9、调用NetWorkClient.poll方法,将KafkaChannel.send字段中保存的ClientRequest发送出去,同时,还会处理服务端发回的响应、处理超时的请求、调用用户自定义Callback等
下面我们将对上面的步骤逐个分析
创建请求
private List<ClientRequest> createProduceRequests(Map<Integer, List<RecordBatch>> collated, long now) {
//用来存储创建的ClientRequest
List<ClientRequest> requests = new ArrayList<ClientRequest>(collated.size());
//遍历,将collated中的每项都封装成ClientRequest
for (Map.Entry<Integer, List<RecordBatch>> entry : collated.entrySet())
requests.add(produceRequest(now, entry.getKey(), acks, requestTimeout, entry.getValue()));
return requests;
}
private ClientRequest produceRequest(long now, int destination, short acks, int timeout, List<RecordBatch> batches) {
//用来存储每个分区的数据
Map<TopicPartition, ByteBuffer> produceRecordsByPartition = new HashMap<TopicPartition, ByteBuffer>(batches.size());
final Map<TopicPartition, RecordBatch> recordsByPartition = new HashMap<TopicPartition, RecordBatch>(batches.size());
//遍历当前node上的需要发送的所有的数据
for (RecordBatch batch : batches) {
//获取每项的分区
TopicPartition tp = batch.topicPartition;
//分别添加到两个Map中
produceRecordsByPartition.put(tp, batch.records.buffer());
recordsByPartition.put(tp, batch);
}
//将要发送到这node上的数据封装成一个request
ProduceRequest request = new ProduceRequest(acks, timeout, produceRecordsByPartition);
//创建RequestSend
RequestSend send = new RequestSend(Integer.toString(destination),
this.client.nextRequestHeader(ApiKeys.PRODUCE),
request.toStruct());
//创建一个回调对象
RequestCompletionHandler callback = new RequestCompletionHandler() {
public void onComplete(ClientResponse response) {
handleProduceResponse(response, recordsByPartition, time.milliseconds());
}
};
//创建ClientRequest
return new ClientRequest(now, acks != 0, send, callback);
}
我们简单总结一下创建ClientRequest的流程:
1、将一个NodeId对应的RecordBatch集合,重新整理为produceRecordsByPartition和recordsByPartition两个集合
2、创建RequestSend和ProduceRequest
3、创建回调对象
4、创建并返回ClientRequest
在之后的流程中,发送的是RequestSend,会将ClientRequest放到缓存中,当请求收到响应或发现异常的时候,会通过缓存的ClientRequest调用其RequestCompletionHandler对象。
KSelector
KSelector使用NIO异步非阻塞模式实现网络I/O操作,KSelector使用一个单独的线程可以管理多条网络连接上的连接、读、写等操作。
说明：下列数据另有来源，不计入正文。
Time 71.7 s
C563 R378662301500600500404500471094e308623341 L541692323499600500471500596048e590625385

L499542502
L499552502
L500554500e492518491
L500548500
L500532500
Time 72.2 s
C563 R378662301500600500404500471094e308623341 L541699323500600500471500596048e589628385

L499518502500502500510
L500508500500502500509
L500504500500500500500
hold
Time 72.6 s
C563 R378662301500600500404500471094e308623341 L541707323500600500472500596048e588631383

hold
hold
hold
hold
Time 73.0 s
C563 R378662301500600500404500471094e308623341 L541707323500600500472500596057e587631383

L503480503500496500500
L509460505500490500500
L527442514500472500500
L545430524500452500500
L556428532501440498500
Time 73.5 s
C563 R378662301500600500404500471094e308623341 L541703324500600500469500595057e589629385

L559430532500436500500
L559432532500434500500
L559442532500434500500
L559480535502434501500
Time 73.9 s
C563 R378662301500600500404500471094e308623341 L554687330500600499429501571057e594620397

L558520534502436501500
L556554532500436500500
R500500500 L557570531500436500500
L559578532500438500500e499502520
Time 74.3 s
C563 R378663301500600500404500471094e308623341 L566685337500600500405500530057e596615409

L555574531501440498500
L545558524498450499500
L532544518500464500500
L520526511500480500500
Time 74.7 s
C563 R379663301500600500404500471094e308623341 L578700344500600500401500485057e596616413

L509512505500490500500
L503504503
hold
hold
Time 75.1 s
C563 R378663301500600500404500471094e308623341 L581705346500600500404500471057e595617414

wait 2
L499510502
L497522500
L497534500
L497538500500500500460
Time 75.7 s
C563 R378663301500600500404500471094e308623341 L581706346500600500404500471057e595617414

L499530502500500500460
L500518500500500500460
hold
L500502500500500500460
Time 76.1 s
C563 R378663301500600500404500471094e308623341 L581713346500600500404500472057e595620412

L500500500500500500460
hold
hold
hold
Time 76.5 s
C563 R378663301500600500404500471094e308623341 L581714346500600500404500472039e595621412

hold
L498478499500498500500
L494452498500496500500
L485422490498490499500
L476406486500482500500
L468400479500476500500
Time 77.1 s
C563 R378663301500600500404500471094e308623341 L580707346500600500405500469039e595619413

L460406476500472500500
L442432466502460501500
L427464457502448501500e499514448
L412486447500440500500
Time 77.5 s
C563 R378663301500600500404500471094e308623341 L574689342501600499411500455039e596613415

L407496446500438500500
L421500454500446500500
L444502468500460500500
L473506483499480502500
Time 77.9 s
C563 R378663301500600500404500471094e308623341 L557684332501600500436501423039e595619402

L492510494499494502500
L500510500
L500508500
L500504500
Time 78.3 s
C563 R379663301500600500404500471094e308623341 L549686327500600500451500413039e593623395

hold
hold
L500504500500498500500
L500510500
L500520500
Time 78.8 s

下面来看一下它的和新方法:
public void connect(String id, InetSocketAddress address, int sendBufferSize, int receiveBufferSize) throws IOException {
//检查是否已经和当前node建立连接了
if (this.channels.containsKey(id))
throw new IllegalStateException("There is already a connection for id " + id);
//创建一个SocketChannel
SocketChannel socketChannel = SocketChannel.open();
//设置为非阻塞模式
socketChannel.configureBlocking(false);
//设置为长连接
Socket socket = socketChannel.socket();
socket.setKeepAlive(true);
//设置发送缓存和接收缓存的大小
if (sendBufferSize != Selectable.USE_DEFAULT_BUFFER_SIZE)
socket.setSendBufferSize(sendBufferSize);
if (receiveBufferSize != Selectable.USE_DEFAULT_BUFFER_SIZE)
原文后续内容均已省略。